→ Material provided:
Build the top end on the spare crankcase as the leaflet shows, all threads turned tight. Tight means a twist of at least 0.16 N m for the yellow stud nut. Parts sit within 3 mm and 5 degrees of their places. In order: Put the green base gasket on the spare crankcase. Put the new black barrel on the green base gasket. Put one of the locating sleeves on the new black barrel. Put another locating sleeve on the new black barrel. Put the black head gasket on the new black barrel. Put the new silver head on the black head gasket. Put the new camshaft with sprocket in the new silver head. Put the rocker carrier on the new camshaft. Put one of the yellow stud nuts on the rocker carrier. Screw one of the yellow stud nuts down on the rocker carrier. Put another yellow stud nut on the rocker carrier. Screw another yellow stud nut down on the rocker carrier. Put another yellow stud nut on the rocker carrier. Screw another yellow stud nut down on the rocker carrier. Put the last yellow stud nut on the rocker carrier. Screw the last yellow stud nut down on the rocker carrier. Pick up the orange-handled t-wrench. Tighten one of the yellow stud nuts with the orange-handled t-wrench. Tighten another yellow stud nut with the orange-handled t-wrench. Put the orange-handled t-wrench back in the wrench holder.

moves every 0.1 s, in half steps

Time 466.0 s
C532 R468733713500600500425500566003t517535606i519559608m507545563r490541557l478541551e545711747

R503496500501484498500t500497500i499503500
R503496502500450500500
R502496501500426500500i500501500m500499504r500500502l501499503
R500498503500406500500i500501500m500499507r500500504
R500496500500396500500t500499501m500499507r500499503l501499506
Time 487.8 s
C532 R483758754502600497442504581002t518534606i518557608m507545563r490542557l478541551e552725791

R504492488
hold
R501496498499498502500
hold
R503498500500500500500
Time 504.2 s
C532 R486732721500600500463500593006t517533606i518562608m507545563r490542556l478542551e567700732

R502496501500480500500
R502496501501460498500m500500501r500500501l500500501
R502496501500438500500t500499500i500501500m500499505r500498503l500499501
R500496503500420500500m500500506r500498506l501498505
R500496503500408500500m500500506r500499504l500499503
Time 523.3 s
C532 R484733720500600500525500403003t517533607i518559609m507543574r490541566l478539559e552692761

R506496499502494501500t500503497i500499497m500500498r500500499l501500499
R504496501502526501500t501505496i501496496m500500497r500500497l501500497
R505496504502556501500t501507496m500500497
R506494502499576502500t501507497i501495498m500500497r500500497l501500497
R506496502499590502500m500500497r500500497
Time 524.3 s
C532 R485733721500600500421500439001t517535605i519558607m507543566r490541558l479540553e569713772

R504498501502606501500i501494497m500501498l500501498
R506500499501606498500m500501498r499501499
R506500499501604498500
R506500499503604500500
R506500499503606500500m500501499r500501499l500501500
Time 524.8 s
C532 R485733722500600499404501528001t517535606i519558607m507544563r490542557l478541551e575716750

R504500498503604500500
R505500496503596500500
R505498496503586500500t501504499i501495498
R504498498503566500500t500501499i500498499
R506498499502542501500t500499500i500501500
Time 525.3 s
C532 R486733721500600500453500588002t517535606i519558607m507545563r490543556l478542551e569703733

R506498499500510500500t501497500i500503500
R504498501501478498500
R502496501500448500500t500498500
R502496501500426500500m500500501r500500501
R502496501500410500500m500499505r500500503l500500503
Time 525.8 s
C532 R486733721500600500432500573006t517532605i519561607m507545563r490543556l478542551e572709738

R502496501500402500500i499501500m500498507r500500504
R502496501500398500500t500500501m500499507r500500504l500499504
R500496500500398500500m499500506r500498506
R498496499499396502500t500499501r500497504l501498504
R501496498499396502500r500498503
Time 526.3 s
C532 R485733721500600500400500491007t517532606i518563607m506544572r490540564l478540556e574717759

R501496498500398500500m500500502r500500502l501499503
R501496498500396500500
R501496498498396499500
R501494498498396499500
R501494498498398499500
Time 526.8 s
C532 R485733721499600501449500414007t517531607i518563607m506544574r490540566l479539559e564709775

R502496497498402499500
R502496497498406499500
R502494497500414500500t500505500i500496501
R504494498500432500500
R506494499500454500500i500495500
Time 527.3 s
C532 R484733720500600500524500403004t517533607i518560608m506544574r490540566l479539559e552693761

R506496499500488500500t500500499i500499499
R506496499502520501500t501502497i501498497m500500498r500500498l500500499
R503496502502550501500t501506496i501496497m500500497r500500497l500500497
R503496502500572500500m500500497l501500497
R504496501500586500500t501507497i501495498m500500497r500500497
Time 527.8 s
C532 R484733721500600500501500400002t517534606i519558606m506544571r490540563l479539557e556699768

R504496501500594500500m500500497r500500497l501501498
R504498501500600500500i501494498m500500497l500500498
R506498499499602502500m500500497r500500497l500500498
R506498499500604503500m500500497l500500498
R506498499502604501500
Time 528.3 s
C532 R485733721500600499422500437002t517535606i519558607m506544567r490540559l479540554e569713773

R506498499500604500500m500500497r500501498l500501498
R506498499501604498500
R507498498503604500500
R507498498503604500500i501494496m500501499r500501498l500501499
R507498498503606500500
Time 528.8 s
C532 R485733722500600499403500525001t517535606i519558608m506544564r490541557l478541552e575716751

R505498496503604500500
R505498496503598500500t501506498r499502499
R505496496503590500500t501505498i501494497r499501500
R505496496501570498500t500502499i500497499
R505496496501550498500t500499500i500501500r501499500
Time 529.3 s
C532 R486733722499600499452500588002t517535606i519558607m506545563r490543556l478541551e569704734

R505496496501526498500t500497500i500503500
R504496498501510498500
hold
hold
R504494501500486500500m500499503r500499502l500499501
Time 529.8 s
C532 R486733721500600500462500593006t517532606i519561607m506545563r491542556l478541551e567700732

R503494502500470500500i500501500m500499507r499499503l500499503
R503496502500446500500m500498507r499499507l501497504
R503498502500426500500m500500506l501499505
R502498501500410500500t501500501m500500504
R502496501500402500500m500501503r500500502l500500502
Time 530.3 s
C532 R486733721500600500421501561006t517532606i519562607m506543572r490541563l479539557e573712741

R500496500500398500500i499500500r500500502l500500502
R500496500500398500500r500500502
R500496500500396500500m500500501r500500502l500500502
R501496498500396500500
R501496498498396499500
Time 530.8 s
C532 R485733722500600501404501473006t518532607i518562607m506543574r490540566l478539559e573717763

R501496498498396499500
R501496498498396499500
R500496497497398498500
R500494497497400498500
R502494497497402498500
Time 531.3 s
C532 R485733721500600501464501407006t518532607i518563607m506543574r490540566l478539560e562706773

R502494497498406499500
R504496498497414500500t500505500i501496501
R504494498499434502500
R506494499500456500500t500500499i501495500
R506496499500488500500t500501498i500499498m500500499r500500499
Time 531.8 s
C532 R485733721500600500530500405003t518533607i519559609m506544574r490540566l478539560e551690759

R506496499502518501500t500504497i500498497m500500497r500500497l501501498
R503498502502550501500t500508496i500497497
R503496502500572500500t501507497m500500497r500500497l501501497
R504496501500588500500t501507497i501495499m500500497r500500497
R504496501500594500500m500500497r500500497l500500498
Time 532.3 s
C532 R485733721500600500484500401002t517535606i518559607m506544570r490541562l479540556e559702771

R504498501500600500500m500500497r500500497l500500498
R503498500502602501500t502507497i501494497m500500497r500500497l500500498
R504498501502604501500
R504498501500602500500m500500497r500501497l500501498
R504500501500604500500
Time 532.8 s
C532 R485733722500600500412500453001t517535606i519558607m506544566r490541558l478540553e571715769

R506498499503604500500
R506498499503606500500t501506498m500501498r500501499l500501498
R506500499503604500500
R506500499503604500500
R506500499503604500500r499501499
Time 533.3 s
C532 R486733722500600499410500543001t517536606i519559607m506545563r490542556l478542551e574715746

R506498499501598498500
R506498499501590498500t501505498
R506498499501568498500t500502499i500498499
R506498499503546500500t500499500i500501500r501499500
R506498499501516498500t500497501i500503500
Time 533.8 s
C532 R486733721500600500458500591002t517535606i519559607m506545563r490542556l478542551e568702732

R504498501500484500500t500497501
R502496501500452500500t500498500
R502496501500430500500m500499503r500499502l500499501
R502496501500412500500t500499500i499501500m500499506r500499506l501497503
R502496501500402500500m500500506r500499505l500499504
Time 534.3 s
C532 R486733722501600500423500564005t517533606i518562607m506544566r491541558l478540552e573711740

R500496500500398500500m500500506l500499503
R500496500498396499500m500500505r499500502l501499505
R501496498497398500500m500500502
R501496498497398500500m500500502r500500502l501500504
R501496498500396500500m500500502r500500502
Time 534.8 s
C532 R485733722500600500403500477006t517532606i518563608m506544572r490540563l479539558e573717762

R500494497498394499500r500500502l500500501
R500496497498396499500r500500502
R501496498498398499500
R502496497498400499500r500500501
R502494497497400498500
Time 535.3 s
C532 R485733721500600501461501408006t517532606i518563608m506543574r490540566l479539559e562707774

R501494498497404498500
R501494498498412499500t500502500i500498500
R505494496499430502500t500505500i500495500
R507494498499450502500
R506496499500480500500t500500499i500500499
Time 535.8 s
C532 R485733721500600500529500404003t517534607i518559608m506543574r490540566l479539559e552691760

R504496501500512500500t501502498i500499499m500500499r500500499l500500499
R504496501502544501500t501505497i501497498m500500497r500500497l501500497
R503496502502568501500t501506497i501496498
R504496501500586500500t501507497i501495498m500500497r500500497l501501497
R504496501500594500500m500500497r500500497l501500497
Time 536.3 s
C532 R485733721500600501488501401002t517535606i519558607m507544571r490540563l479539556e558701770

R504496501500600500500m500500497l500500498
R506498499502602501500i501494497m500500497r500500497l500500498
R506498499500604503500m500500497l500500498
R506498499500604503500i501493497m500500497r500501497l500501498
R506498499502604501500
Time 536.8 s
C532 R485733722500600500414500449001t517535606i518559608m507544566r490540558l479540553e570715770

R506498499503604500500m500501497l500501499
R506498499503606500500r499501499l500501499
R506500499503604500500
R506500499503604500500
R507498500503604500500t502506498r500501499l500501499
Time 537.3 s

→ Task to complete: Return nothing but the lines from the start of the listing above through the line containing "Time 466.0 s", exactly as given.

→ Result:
Build the top end on the spare crankcase as the leaflet shows, all threads turned tight. Tight means a twist of at least 0.16 N m for the yellow stud nut. Parts sit within 3 mm and 5 degrees of their places. In order: Put the green base gasket on the spare crankcase. Put the new black barrel on the green base gasket. Put one of the locating sleeves on the new black barrel. Put another locating sleeve on the new black barrel. Put the black head gasket on the new black barrel. Put the new silver head on the black head gasket. Put the new camshaft with sprocket in the new silver head. Put the rocker carrier on the new camshaft. Put one of the yellow stud nuts on the rocker carrier. Screw one of the yellow stud nuts down on the rocker carrier. Put another yellow stud nut on the rocker carrier. Screw another yellow stud nut down on the rocker carrier. Put another yellow stud nut on the rocker carrier. Screw another yellow stud nut down on the rocker carrier. Put the last yellow stud nut on the rocker carrier. Screw the last yellow stud nut down on the rocker carrier. Pick up the orange-handled t-wrench. Tighten one of the yellow stud nuts with the orange-handled t-wrench. Tighten another yellow stud nut with the orange-handled t-wrench. Put the orange-handled t-wrench back in the wrench holder.

moves every 0.1 s, in half steps

Time 466.0 s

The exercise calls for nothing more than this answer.